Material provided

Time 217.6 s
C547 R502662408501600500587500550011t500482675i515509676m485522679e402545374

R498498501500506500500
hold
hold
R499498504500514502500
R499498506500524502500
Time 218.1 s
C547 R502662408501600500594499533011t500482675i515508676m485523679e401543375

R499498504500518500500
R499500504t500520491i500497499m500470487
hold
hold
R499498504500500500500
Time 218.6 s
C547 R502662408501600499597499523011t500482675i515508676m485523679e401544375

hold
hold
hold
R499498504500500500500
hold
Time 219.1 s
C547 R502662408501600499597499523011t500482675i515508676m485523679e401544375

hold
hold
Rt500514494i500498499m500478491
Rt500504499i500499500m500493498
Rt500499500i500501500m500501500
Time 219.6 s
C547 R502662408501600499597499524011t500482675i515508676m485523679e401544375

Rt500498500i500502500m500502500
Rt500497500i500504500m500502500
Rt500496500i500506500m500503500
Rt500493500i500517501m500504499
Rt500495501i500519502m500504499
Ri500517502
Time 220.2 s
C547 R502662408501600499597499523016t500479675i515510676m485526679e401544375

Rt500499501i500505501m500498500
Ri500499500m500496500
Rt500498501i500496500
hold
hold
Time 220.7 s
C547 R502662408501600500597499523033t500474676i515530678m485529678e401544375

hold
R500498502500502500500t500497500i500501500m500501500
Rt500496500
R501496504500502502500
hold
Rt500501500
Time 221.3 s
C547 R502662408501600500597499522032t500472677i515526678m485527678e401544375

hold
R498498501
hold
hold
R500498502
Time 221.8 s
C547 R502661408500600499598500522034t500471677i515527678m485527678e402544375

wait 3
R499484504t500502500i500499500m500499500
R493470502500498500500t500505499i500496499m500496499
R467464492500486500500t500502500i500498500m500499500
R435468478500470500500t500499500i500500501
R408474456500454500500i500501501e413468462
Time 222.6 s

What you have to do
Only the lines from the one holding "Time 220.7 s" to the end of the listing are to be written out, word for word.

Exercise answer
Time 220.7 s
C547 R502662408501600500597499523033t500474676i515530678m485529678e401544375

hold
R500498502500502500500t500497500i500501500m500501500
Rt500496500
R501496504500502502500
hold
Rt500501500
Time 221.3 s
C547 R502662408501600500597499522032t500472677i515526678m485527678e401544375

hold
R498498501
hold
hold
R500498502
Time 221.8 s
C547 R502661408500600499598500522034t500471677i515527678m485527678e402544375

wait 3
R499484504t500502500i500499500m500499500
R493470502500498500500t500505499i500496499m500496499
R467464492500486500500t500502500i500498500m500499500
R435468478500470500500t500499500i500500501
R408474456500454500500i500501501e413468462
Time 222.6 s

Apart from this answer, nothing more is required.